MOV instruction modify pointer

Question

I'm new to asm and I'm asking myself these (simple) questions: If I have an array in esp, and I write this:

mov ebx,[esp + 0x10]
mov edx,[esp + 0x10]

Will edx have the same value as ebx?

And concerning lea (I saw that there was a lot of subject there so it's just to check if I understood correctly ^^), if I do:

lea ebx, [esp + 0x8c]
and ebx, 0x4

The and affects the address of ebx or the value it points to?

And my last question (still about lea), if I do:

lea edx, [esp, 0x10]
movzx ecx, [edx-0x5]

The mov subtracts 5 from the address or again from the value to which edx points?

Answer 1

Will edx have the same value as ebx?

Yes, as you move the same value into edx and ebx.

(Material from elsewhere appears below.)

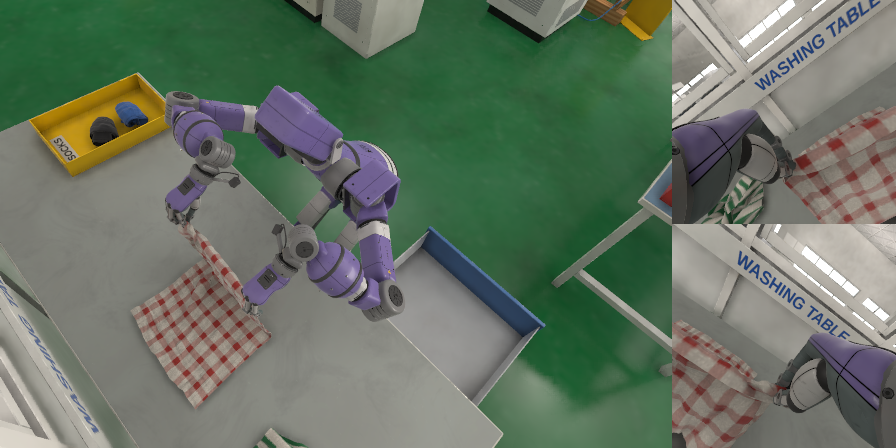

The and affects the address of ebx or the value it points to?

The and will apply the AND operation to the address esp + 0x8c.

The mov subtracts 5 from the address or again from the value to which edx points?

The addressing mode subtracts five from the number in edx, creating an address. The byte or 2-byte chunk of memory at this location is a source operand for movzx, which loads and zero-extends it. (You forgot to specify the source operand size, so this wouldn't actually assemble.)

mov just copies data without mutating it; you can think of the address math as happening first; addressing modes work the same for all instructions. (With LEA as a special case that doesn't dereference the address.)

As an example for the last question:

uintptr_t edx = 0x10 + (uintptr_t)esp;
uint32_t ecx = *(uint8_t*)(edx-0x5);

Or as C code:

char* someChars=malloc(32);
//Fill someChars

uint8_t* edx = &someChars[0x10];
uint32_t ecx = edx[-5];       // ==someChars[11]